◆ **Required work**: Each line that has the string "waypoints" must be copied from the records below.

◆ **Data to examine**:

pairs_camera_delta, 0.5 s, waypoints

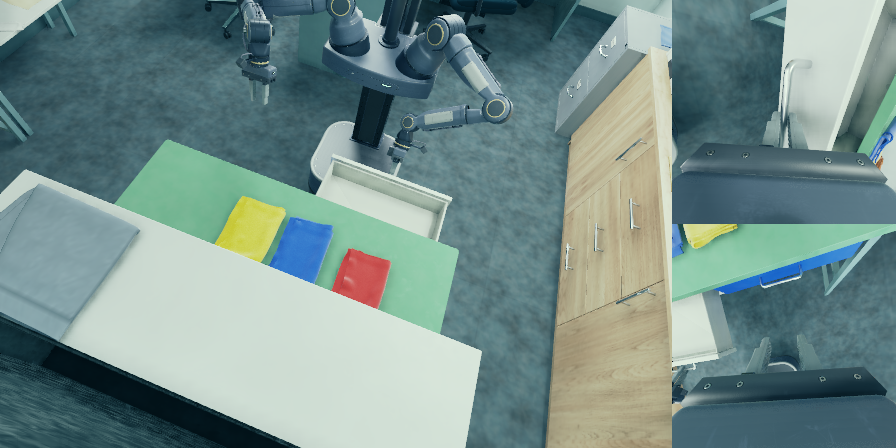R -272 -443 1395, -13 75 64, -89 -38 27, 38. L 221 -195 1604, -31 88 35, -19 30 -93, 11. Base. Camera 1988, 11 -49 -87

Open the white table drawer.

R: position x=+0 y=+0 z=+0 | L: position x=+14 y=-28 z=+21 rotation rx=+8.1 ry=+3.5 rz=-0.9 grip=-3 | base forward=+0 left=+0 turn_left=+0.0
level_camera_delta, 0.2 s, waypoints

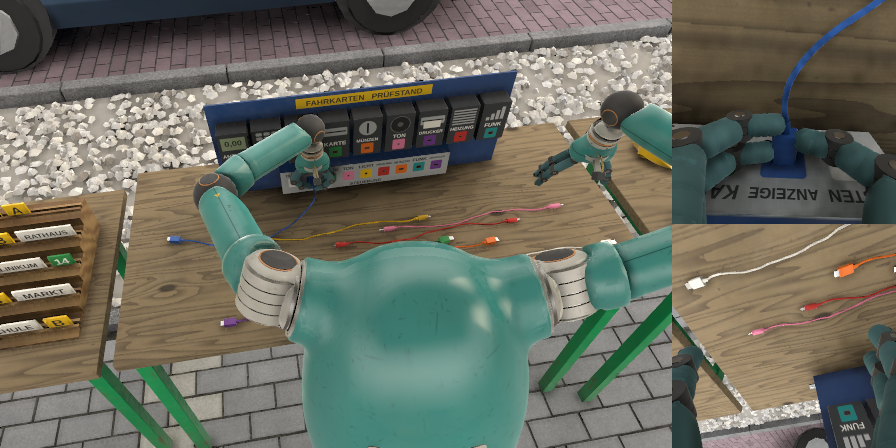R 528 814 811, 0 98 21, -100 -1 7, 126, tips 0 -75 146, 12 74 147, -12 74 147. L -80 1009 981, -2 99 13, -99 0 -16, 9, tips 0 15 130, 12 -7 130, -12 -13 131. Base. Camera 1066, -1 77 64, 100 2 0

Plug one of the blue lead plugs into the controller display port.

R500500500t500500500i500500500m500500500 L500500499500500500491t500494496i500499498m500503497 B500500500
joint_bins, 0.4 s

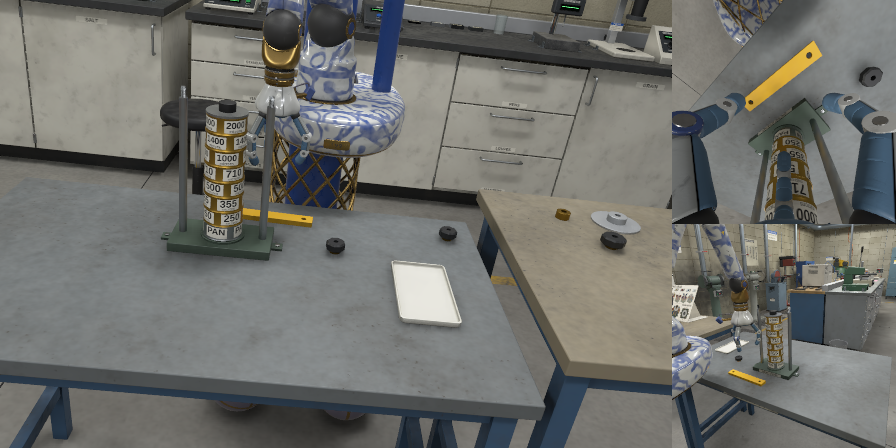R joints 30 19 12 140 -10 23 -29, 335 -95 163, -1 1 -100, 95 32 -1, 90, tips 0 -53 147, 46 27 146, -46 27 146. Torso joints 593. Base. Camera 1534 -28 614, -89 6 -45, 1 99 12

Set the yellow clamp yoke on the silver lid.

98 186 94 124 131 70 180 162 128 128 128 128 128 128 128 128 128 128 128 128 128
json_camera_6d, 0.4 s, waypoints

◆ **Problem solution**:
pairs_camera_delta, 0.5 s, waypoints
level_camera_delta, 0.2 s, waypoints
json_camera_6d, 0.4 s, waypoints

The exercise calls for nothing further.